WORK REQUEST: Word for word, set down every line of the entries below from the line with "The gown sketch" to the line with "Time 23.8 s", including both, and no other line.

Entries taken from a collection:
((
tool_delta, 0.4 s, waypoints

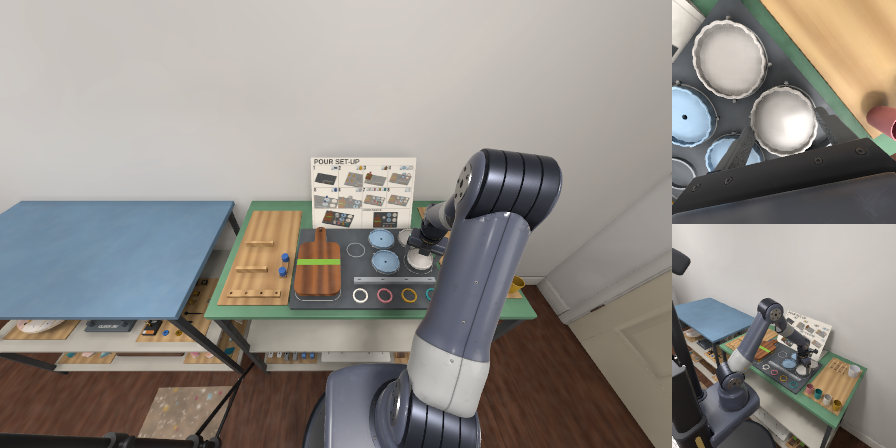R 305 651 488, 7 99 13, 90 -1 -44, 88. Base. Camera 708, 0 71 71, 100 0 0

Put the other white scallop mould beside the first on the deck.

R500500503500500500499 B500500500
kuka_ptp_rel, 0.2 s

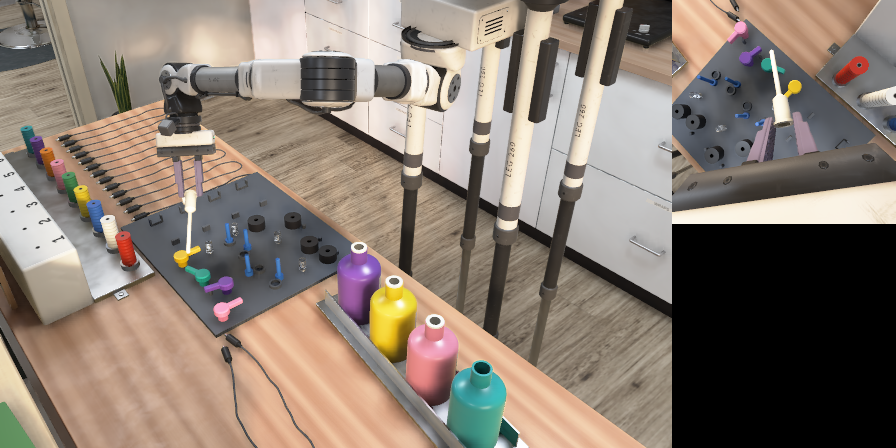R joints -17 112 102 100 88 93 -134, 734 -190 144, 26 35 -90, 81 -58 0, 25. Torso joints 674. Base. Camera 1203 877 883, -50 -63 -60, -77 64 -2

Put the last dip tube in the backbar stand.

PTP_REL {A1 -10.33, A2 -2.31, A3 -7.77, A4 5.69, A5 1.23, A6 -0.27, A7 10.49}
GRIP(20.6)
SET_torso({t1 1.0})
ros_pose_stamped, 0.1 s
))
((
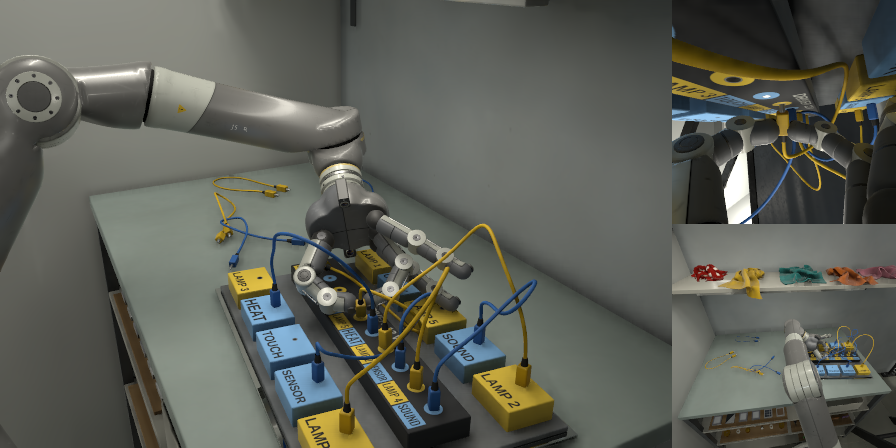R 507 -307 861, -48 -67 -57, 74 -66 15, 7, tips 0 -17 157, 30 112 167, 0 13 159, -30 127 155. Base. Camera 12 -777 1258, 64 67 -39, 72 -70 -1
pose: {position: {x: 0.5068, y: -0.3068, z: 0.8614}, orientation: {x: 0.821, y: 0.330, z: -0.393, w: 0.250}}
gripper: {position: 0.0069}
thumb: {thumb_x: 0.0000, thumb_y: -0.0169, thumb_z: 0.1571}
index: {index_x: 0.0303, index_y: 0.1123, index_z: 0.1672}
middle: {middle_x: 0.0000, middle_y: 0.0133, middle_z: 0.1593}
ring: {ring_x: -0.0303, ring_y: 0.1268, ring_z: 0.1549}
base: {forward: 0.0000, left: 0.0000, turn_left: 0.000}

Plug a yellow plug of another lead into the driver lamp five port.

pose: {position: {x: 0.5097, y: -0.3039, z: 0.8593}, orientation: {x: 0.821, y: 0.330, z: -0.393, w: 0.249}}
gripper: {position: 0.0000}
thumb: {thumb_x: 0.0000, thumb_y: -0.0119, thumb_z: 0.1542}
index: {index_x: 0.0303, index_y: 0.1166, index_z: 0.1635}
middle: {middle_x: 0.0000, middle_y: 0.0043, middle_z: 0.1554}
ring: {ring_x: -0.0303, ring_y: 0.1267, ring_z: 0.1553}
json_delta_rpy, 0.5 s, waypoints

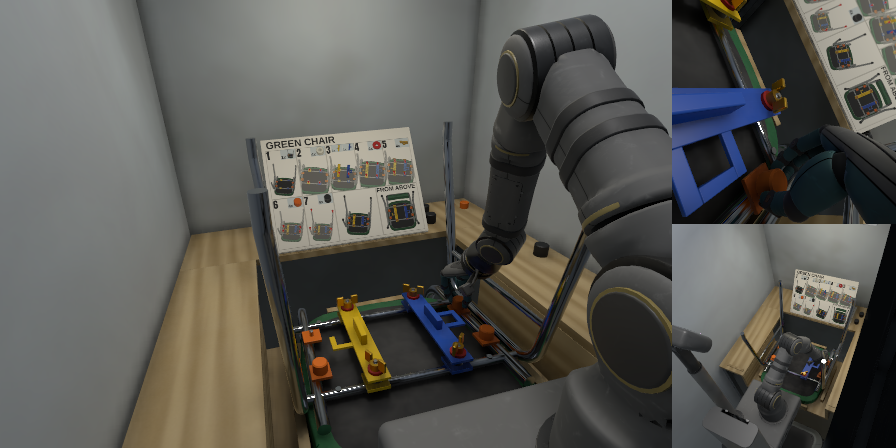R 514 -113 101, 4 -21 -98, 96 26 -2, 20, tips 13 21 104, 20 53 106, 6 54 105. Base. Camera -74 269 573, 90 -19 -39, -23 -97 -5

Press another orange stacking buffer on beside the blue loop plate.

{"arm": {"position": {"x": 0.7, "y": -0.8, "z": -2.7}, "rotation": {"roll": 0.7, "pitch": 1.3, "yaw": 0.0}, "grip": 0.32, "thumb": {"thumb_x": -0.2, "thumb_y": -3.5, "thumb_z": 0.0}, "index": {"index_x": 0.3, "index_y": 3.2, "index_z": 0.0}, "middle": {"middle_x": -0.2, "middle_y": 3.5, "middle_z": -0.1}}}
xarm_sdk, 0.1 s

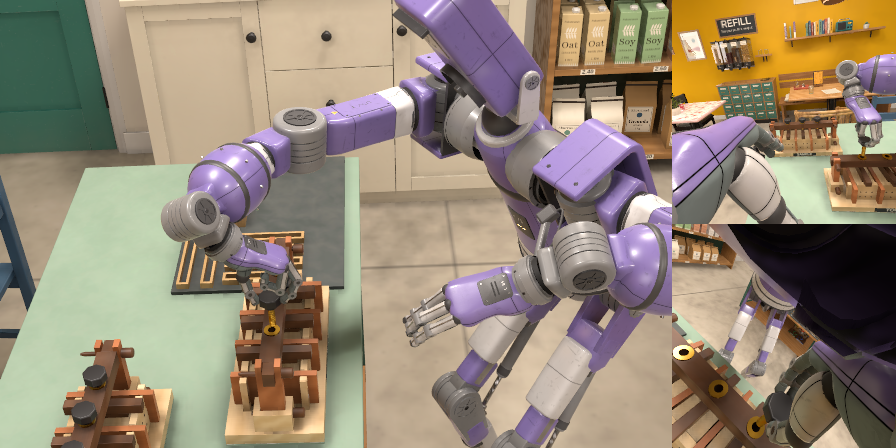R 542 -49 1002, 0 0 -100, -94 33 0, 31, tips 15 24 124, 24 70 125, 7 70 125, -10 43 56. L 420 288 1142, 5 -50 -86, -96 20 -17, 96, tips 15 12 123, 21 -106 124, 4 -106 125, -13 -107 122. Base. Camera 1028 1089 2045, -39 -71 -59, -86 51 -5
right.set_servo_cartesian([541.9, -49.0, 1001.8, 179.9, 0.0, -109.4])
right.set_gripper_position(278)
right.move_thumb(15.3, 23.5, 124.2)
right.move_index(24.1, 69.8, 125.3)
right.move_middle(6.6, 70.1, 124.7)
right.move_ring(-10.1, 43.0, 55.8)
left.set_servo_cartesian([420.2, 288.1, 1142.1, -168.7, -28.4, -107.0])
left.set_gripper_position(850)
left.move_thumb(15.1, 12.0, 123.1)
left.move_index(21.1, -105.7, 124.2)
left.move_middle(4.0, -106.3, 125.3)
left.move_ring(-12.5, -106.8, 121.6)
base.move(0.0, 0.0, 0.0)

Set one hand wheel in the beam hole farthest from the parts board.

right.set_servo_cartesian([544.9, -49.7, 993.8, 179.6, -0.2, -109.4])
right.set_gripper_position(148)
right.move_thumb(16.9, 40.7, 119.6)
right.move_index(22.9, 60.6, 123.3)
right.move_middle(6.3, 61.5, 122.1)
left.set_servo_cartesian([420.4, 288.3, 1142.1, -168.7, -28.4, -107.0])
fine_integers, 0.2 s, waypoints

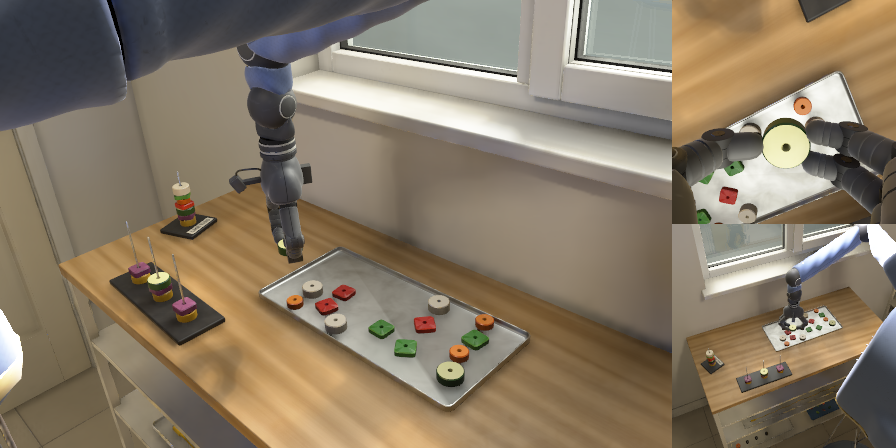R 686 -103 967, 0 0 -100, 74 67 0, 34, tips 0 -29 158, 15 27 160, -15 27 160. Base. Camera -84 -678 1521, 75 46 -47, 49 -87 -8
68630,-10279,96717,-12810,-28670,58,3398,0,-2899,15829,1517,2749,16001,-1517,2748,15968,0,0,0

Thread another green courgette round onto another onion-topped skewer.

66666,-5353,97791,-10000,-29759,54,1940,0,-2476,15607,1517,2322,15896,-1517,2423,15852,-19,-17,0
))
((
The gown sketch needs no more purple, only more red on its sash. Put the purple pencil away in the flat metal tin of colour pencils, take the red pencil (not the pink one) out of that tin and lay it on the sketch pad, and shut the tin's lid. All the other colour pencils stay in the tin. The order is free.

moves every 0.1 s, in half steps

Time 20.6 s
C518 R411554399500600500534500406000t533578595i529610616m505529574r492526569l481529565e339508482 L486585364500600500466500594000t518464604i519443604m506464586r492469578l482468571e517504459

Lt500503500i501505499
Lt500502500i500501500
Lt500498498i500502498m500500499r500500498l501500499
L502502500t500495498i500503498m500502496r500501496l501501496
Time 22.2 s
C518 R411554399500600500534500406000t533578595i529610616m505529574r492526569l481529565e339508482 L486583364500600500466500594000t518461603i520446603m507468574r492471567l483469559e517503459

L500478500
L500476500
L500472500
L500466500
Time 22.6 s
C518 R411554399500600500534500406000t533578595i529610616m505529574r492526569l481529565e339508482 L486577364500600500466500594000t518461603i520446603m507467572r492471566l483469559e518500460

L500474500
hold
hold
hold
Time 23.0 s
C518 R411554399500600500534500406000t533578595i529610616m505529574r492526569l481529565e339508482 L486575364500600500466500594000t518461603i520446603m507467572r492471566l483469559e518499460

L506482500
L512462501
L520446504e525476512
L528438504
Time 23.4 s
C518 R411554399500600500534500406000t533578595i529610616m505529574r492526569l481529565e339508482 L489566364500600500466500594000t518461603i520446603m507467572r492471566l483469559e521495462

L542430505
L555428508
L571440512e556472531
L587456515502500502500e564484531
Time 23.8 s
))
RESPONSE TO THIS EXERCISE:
The gown sketch needs no more purple, only more red on its sash. Put the purple pencil away in the flat metal tin of colour pencils, take the red pencil (not the pink one) out of that tin and lay it on the sketch pad, and shut the tin's lid. All the other colour pencils stay in the tin. The order is free.

moves every 0.1 s, in half steps

Time 20.6 s
C518 R411554399500600500534500406000t533578595i529610616m505529574r492526569l481529565e339508482 L486585364500600500466500594000t518464604i519443604m506464586r492469578l482468571e517504459

Lt500503500i501505499
Lt500502500i500501500
Lt500498498i500502498m500500499r500500498l501500499
L502502500t500495498i500503498m500502496r500501496l501501496
Time 22.2 s
C518 R411554399500600500534500406000t533578595i529610616m505529574r492526569l481529565e339508482 L486583364500600500466500594000t518461603i520446603m507468574r492471567l483469559e517503459

L500478500
L500476500
L500472500
L500466500
Time 22.6 s
C518 R411554399500600500534500406000t533578595i529610616m505529574r492526569l481529565e339508482 L486577364500600500466500594000t518461603i520446603m507467572r492471566l483469559e518500460

L500474500
hold
hold
hold
Time 23.0 s
C518 R411554399500600500534500406000t533578595i529610616m505529574r492526569l481529565e339508482 L486575364500600500466500594000t518461603i520446603m507467572r492471566l483469559e518499460

L506482500
L512462501
L520446504e525476512
L528438504
Time 23.4 s
C518 R411554399500600500534500406000t533578595i529610616m505529574r492526569l481529565e339508482 L489566364500600500466500594000t518461603i520446603m507467572r492471566l483469559e521495462

L542430505
L555428508
L571440512e556472531
L587456515502500502500e564484531
Time 23.8 s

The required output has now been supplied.